AMST 30637     Making Science Matter     Meredith Chesson     T/TH     11am-12:15pm

his graduate level seminar will explore the philosophical, theoretical, and ethical underpinnings for inclusive and collaborative practices in anthropology, particularly research that combines approaches from more than one anthropological subfield. Taking a global approach, students will examine a wide range of case studies in community-based and collaborative anthropology, aiming to identify best practices and develop skills which students can then apply to their own projects. Attention will be paid to the importance of context, including geography, colonial histories and decolonization, war and conflict, economy, and environment, that shape engaged approaches to working for and serving communities instead of working on or studying communities with an extractive approach.

 

AMST 30903     Readings in Trans Studies     Pam Butler     T/TH     2:00-3:15pm

In this seminar, students will engage with texts published within the last five years in the field of transgender studies. Along with academic writing, we will work with literature, memoir, film, and popular culture. Together, these texts expand our shared understanding of what trans* means; pose challenging questions about Western transgender studies and its canon; and link the field of transgender studies with global movements for justice. Students will have opportunities for collaboration and community engagement, and to create their own theory and creative work.

 

AMST 30994     American Hate: White Radicalism, Religion and Domestic Terror in Contemporary America     Jason Springs     T/TH     2:00-3:15pm

Incidents of hate-driven political violence and domestic terrorism have increased in the United States in recent years and are the highest they have been in decades.
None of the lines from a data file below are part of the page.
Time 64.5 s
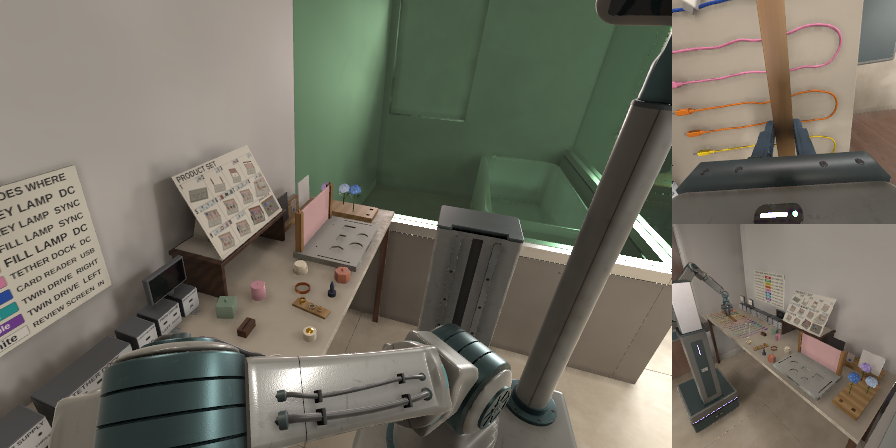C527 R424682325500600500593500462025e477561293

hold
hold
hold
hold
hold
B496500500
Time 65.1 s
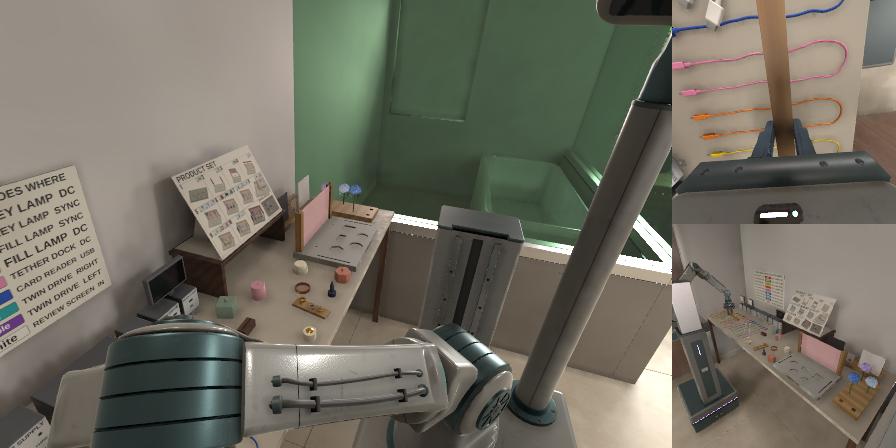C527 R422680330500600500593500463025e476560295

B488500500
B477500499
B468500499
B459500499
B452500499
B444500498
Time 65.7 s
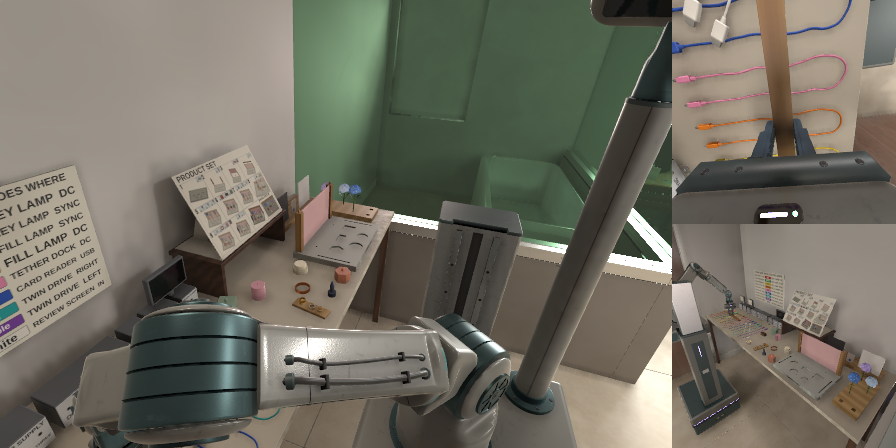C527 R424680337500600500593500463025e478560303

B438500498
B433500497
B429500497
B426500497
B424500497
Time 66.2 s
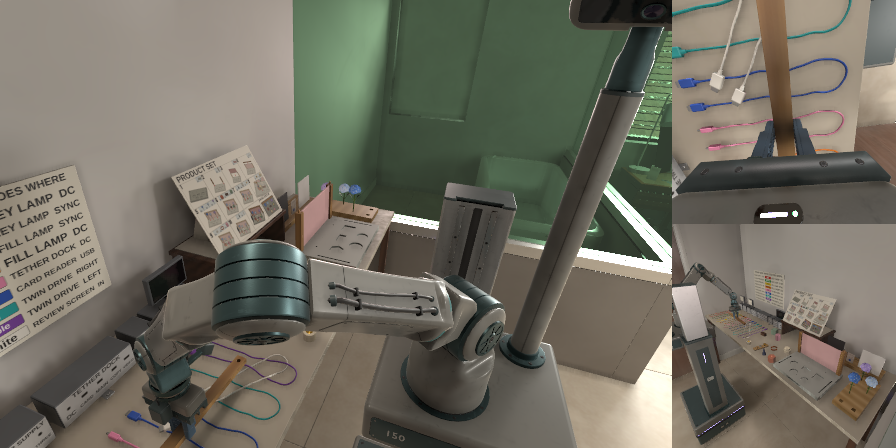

Non-partisan studies show this upsurge in violence has been driven primarily by white-supremacist, anti-Muslim, and anti-government extremism. What are the causes of this upsurge in extremism and political violence? What is its impact upon contemporary society, religion, and politics? What do the categories and practices of peacebuilding have to offer for purposes of constructive and transformational responses to such violence and its causes? This course explores answers to these questions. It examines how the causes and conditions of the upsurge in extremist politics and political violence relate to racism, nationalism, xenophobia, and the political weaponizing of American religion. We will explore such factors as the role of ethno-nationalism in the wide-spread Evangelical Christian embrace of QAnon conspiracy theories and political organizing, the merging of Catholic and Orthodox Christian “traditionalism” with political authoritarianism (e.g. especially as modeled by contemporary Hungary, Poland, and Russia), the so-called “Alt-Right” organizing and activism (e.g. the “Unite the Right” marches and rallies in Charlottesville), the January 6, 2021 attack on the U.S. Capital, the relation of the so-called “Gun Lobby” to increased militance of political rhetoric and organizing, militia organizing and participation in political violence and terrorism, and invocations of a looming “civil war” as the inevitable result of deep and persistent political polarization in the U.S. Readings will include Janelle Wong's Immigrants, Evangelicals, and Politics in an Era of Demographic Change; Kristen Kobes Du Mez's From Jesus to John Wayne; Cynthia Miller-Idriss' Hate in the Homeland; Barbara Walters' How Civil Wars Start; Sarah Riccardi-Swartz's Between Heaven and Russia; and Ryan Busse's Gun Fight, among others.